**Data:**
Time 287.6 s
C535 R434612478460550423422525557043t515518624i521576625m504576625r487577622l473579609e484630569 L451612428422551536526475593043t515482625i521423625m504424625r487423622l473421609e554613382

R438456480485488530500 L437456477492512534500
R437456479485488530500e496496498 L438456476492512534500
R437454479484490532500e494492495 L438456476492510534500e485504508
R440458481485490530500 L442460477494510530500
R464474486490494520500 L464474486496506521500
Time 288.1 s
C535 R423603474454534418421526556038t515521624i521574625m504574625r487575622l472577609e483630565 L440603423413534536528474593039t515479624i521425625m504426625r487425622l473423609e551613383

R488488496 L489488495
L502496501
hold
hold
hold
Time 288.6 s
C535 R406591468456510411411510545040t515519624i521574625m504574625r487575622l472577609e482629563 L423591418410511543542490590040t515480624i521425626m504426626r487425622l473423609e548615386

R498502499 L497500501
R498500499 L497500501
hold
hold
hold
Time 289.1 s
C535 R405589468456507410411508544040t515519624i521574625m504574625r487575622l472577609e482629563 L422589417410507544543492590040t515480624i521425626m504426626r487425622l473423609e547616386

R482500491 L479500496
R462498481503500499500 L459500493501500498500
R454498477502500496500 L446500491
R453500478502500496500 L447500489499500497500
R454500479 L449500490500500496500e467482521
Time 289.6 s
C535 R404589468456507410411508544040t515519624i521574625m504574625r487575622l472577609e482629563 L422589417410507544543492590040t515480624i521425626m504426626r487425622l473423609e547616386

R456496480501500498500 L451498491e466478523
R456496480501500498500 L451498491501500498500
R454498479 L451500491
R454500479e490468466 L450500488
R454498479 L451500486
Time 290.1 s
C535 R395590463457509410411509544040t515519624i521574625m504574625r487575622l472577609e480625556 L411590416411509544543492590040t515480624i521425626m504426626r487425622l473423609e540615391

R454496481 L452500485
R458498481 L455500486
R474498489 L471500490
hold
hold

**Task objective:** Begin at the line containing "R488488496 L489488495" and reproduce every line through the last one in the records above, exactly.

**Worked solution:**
R488488496 L489488495
L502496501
hold
hold
hold
Time 288.6 s
C535 R406591468456510411411510545040t515519624i521574625m504574625r487575622l472577609e482629563 L423591418410511543542490590040t515480624i521425626m504426626r487425622l473423609e548615386

R498502499 L497500501
R498500499 L497500501
hold
hold
hold
Time 289.1 s
C535 R405589468456507410411508544040t515519624i521574625m504574625r487575622l472577609e482629563 L422589417410507544543492590040t515480624i521425626m504426626r487425622l473423609e547616386

R482500491 L479500496
R462498481503500499500 L459500493501500498500
R454498477502500496500 L446500491
R453500478502500496500 L447500489499500497500
R454500479 L449500490500500496500e467482521
Time 289.6 s
C535 R404589468456507410411508544040t515519624i521574625m504574625r487575622l472577609e482629563 L422589417410507544543492590040t515480624i521425626m504426626r487425622l473423609e547616386

R456496480501500498500 L451498491e466478523
R456496480501500498500 L451498491501500498500
R454498479 L451500491
R454500479e490468466 L450500488
R454498479 L451500486
Time 290.1 s
C535 R395590463457509410411509544040t515519624i521574625m504574625r487575622l472577609e480625556 L411590416411509544543492590040t515480624i521425626m504426626r487425622l473423609e540615391

R454496481 L452500485
R458498481 L455500486
R474498489 L471500490
hold
hold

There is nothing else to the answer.